Adam

phasic.svgd.Adam(learning_rate=0.001, beta1=0.9, beta2=0.999, epsilon=1e-08)

Adam optimizer for SVGD with per-parameter adaptive learning rates.

Adam maintains running estimates of the first moment (mean) and second moment (uncentered variance) of gradients, using these to adaptively scale updates per-parameter. This is especially useful when: - Gradients have vastly different scales across parameters - Dataset size causes large gradient magnitudes - Optimization landscape has varying curvature

Parameters

learning_rate : float or StepSizeSchedule = 0.001

Base learning rate (α in Adam paper). Can be a schedule (e.g., ExpStepSize, WarmupExpStepSize) for learning rate decay during optimization.

beta1 : float or StepSizeSchedule = 0.9

Exponential decay rate for first moment estimates (momentum). Higher = more smoothing, slower adaptation. Can be a schedule for advanced warmup strategies.

beta2 : float or StepSizeSchedule = 0.999

Exponential decay rate for second moment estimates (gradient variance). Higher = longer memory of gradient magnitudes. Can be a schedule.

epsilon : float = 1e-8

Small constant for numerical stability in division.

Attributes

m : array or None

First moment estimate (shape: n_particles, theta_dim)

v : array or None

Second moment estimate (shape: n_particles, theta_dim)

t : int

Current timestep (for bias correction)

Examples

>>> from phasic import SVGD, Adam
>>>
>>> # Create optimizer with default settings
>>> optimizer = Adam(learning_rate=0.01)
>>>
>>> # Use with SVGD
>>> svgd = SVGD(
...     model=model,
...     observed_data=observations,
...     theta_dim=2,
...     optimizer=optimizer,
...     n_particles=50,
...     n_iterations=200
... )
>>> svgd.fit()
>>>
>>> # Exponential decay learning rate
>>> optimizer = Adam(learning_rate=ExpStepSize(first_step=0.01, last_step=0.001, tau=500))
>>>
>>> # Warmup + decay (recommended for large models)
>>> optimizer = Adam(learning_rate=WarmupExpStepSize(peak_lr=0.01, warmup_steps=70))

References

Kingma, D. P., & Ba, J. (2014). Adam: A Method for Stochastic Optimization. arXiv:1412.6980. https://arxiv.org/abs/1412.6980

Notes

When using Adam, the learning_rate parameter passed to SVGD is ignored in favor of the optimizer’s learning rate.

Methods

Name Description
reset Reset optimizer state for given particle shape.
step Compute Adam update given SVGD gradient direction.

reset

phasic.svgd.Adam.reset(shape)

Reset optimizer state for given particle shape.

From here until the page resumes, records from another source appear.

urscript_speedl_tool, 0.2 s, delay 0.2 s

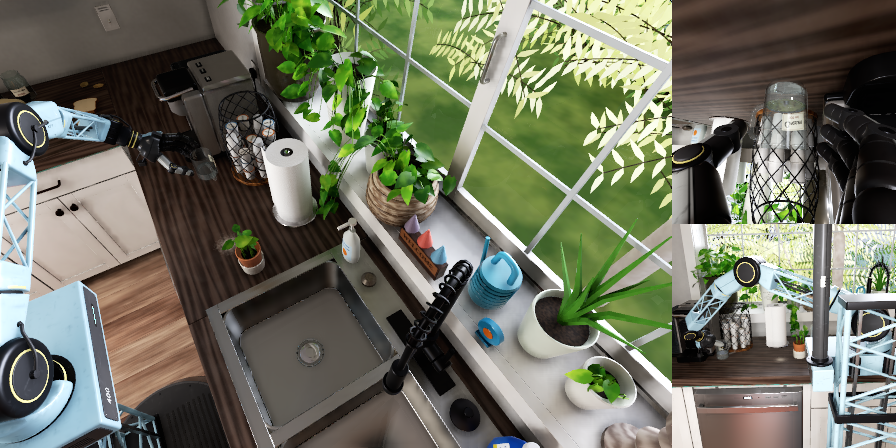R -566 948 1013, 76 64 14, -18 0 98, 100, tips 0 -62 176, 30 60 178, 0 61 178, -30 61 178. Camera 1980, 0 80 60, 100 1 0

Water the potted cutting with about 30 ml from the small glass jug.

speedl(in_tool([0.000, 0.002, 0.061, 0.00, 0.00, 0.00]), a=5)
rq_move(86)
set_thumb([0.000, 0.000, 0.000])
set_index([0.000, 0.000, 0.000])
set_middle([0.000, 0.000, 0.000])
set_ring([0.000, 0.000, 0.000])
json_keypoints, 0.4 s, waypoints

Called at the start of optimization to initialize moment estimates.

Parameters

shape : tuple

Shape of particles array (n_particles, theta_dim) or (n_particles, learnable_dim) if fixed parameters are used.

step

phasic.svgd.Adam.step(phi, particles=None)

Compute Adam update given SVGD gradient direction.

Parameters

phi : array(n_particles, theta_dim)

SVGD gradient direction: (K @ grad_log_p + sum(grad_K)) / n_particles This is the direction of steepest ascent in the RKHS.

particles : array(n_particles, theta_dim) = None

Current particle positions. Not used by base Adam, but available for subclasses (e.g., Adamelia jitter).

Returns

update : array(n_particles, theta_dim)

Scaled update to add to particles. Each element is adaptively scaled based on the history of gradients for that parameter.